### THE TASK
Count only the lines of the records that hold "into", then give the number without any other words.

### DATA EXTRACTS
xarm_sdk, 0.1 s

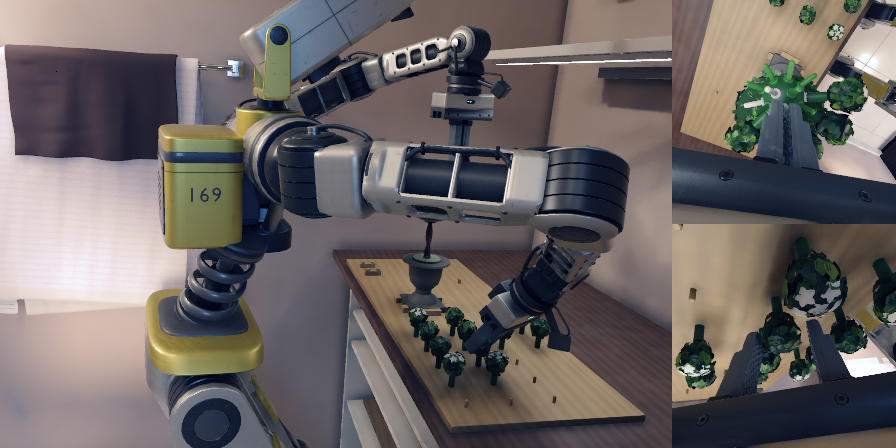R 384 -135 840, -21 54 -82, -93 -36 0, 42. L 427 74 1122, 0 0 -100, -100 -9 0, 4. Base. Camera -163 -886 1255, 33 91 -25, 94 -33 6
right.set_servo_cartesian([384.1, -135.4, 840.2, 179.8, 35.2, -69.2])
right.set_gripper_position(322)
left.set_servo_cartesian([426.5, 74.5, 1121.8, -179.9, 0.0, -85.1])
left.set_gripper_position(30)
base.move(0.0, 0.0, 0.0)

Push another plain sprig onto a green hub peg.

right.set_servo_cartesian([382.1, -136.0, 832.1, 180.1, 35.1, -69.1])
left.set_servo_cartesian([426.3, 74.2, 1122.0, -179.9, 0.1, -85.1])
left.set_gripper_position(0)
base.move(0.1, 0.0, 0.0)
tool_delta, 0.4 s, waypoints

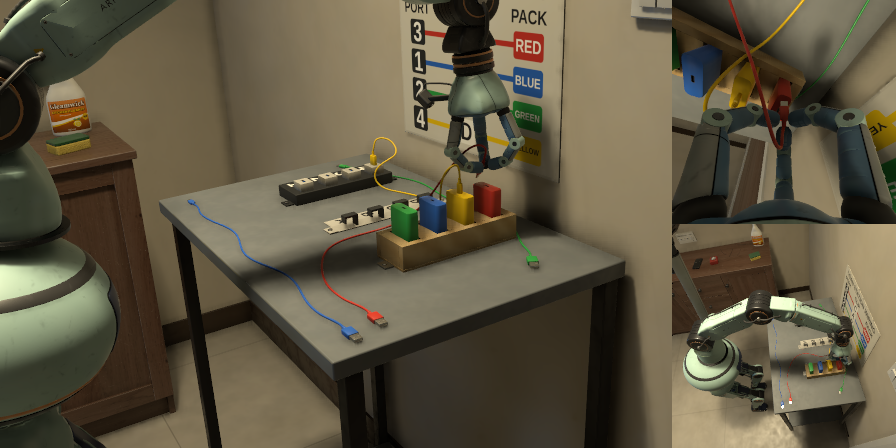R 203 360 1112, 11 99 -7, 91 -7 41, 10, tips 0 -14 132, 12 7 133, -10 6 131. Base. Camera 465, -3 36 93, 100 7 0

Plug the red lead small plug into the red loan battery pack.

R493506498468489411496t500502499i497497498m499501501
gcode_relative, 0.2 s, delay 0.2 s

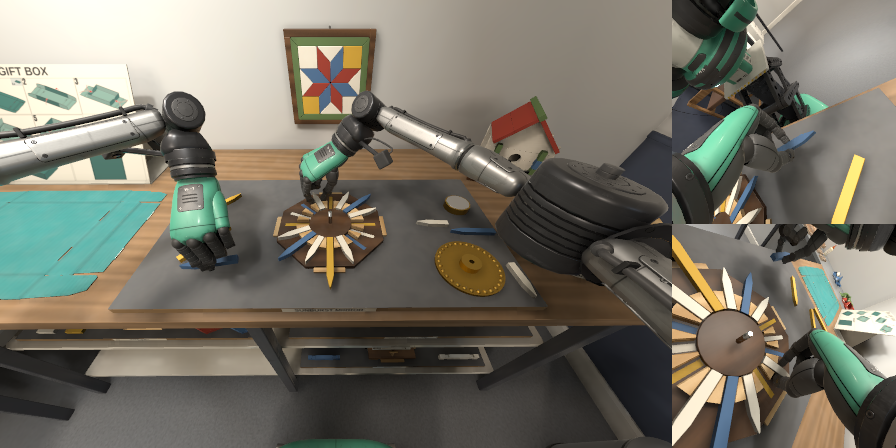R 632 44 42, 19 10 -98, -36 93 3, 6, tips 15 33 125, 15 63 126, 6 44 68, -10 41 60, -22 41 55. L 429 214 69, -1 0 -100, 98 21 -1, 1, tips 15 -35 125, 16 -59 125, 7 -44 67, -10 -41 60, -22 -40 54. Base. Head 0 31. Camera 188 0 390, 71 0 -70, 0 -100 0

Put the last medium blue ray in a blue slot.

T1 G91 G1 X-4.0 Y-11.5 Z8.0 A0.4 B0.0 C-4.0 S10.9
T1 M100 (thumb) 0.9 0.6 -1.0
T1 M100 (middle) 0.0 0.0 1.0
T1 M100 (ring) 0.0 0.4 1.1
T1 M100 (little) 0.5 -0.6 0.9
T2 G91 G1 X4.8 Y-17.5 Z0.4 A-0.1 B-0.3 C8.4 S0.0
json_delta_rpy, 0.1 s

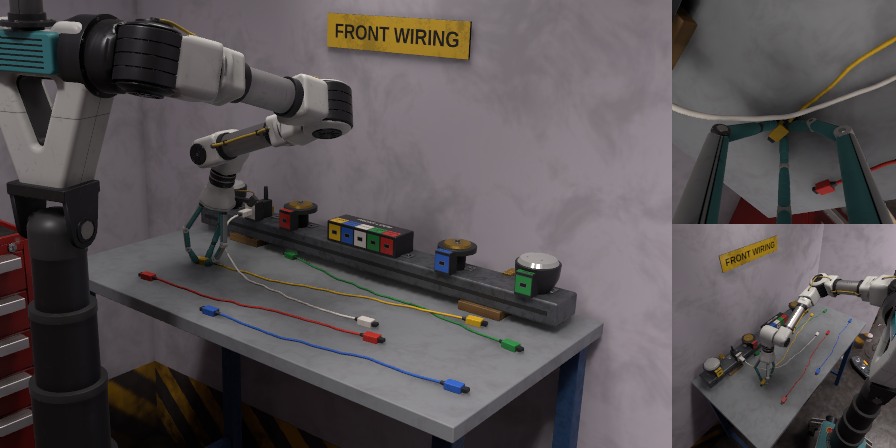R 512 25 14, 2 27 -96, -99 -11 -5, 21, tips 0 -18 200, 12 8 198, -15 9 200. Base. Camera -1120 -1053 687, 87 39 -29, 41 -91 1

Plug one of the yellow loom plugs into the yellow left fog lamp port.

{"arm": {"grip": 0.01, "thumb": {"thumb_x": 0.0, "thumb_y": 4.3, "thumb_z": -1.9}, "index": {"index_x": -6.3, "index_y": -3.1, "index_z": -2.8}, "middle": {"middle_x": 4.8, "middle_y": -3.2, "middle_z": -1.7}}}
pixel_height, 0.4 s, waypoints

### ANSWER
2